La période d'essai est la phase du contrat de travail pendant laquelle l'employeur évalue les compétences du salarié dans son travail, notamment au regard de son expérience, tandis que le salarié apprécie si les fonctions occupées lui conviennent. Cette double finalité, prévue à l'article L1221-20 du Code du travail, justifie un régime de rupture allégé par rapport au licenciement : chacune des parties peut mettre fin au contrat sans avoir à motiver sa décision ni respecter la procédure de licenciement.
La période d'essai n'est jamais automatique. Elle doit être expressément prévue dans la lettre d'engagement ou dans le contrat de travail, faute de quoi elle est réputée ne pas exister. Rédiger cette clause avec précision fait partie des mentions à sécuriser lors de la rédaction du contrat de travail, au même titre que la rémunération ou la durée du travail.
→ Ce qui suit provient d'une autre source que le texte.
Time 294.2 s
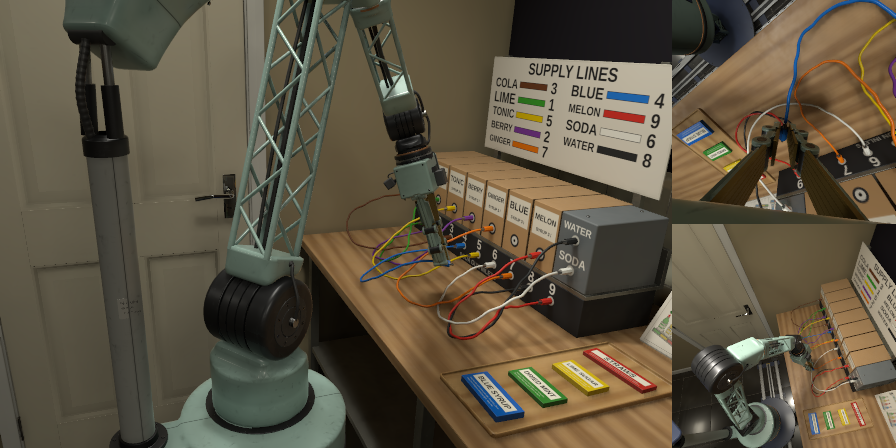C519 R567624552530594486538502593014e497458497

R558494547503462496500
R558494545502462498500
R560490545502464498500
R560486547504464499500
Une fois la période d'essai arrivée à son terme sans rupture, le contrat de travail se poursuit normalement, sans qu'aucune formalité supplémentaire ne soit nécessaire pour confirmer l'engagement du salarié.
Quelle est la durée légale de la période d'essai en CDI ?
L'article L1221-19 du Code du travail fixe une durée maximale initiale de période d'essai, qui varie selon la catégorie professionnelle du salarié. Ces durées constituent des plafonds : l'employeur peut prévoir une durée plus courte, mais jamais plus longue, sauf disposition conventionnelle particulière.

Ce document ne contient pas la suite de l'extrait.